Le pétrole et le gaz algériens ont perdu de leur attractivité et les principales découvertes étaient, le plus souvent, le fait de la Sonatrach, laquelle n'est pas outillée au plan technologique pour prospecter de grands gisements. Le tableau qu'offre présentement le secteur des hydrocarbures n'est pas très reluisant, estiment les observateurs, dont nombreux recommandent un amendement de la loi sur les hydrocarbures. La seule alternative possible à la situation de «dessèchement» que connaissent les puits, actuellement en activité. Tous les professionnels du domaine attestent de cette nécessité pour attirer des investisseurs sérieux.
Il reste que le point de vue des experts ne rejoint pas toujours celui des politiques de l'opposition, pour qui, la perspective d'un amendement peut constituer du «pain bénit» pour mobiliser l'opinion nationale contre le gouvernement.
En cela, Ouyahia leur offre une double occasion de monter au créneau, puisque dans la même visite, il évoque clairement l'intention du gouvernement de lever la suspension sur la prospection et la production du pétrole et du gaz de schiste. On se rappelle, qu'en 2013, juste après le second amendement de ladite loi sur les hydrocarbures qui autorise l'usage du schiste, l'opinion nationale a été «sensibilisée» contre cette option et un mouvement de protestation est né à In Salah avec un écho national, voire international. L'ampleur de la protesta, née dans la foulée des printemps arabes, a amené le Premier ministre de l'époque, Abdelmalek Sellal, a suspendre les opérations de prospection, d'ailleurs quasi définitivement abandonnées après la chute des prix du pétrole sur le marché mondial en 2014.

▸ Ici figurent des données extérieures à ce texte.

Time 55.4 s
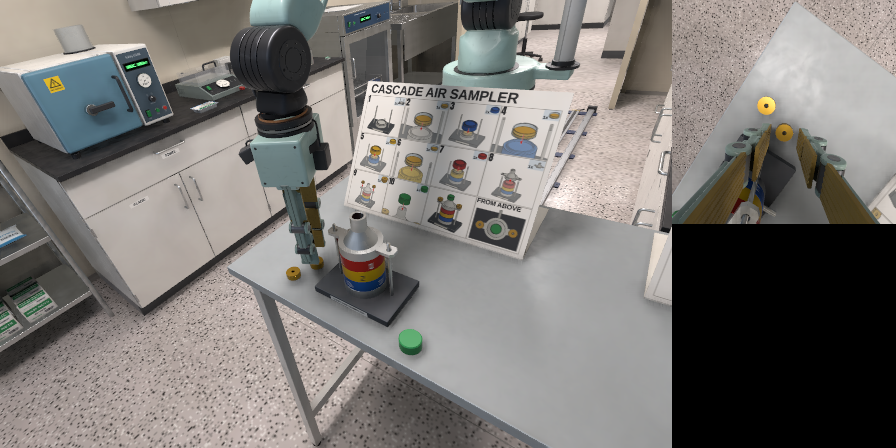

Ouyahia réveille le projet. Il prend le risque d'une montée en puissance des anti-schiste. Ces derniers convergeront certainement vers les anti-amendement de la loi et la «boule de neige» qui en naîtra pourrait grossir et devenir incontrôlable. On n'est pas encore là et le Premier ministre s'est gardé de faire un passage en force en préconisant l'ouverture d'un dialogue avec l'opinion nationale, et surtout local des régions concernées par les forages, pour la convaincre de la faisabilité des opérations, sans nuire à l'environnement. «Nous estimons que le groupe pétrolier national dispose de capacités nécessaires pour expliquer au peuple algérien qu'il ne s'agit pas là d'une démarche aventurière, mais d'une option visant à garantir l'avenir en matière énergétique», a expliqué Ahmed Ouyahia.
C'est dire qu'à partir d'Arzew, le Premier ministre a inauguré deux importants chantiers politiques qui ne manqueront pas de susciter des débats passionnés, tant au niveau de la classe politique, que celui de la société civile.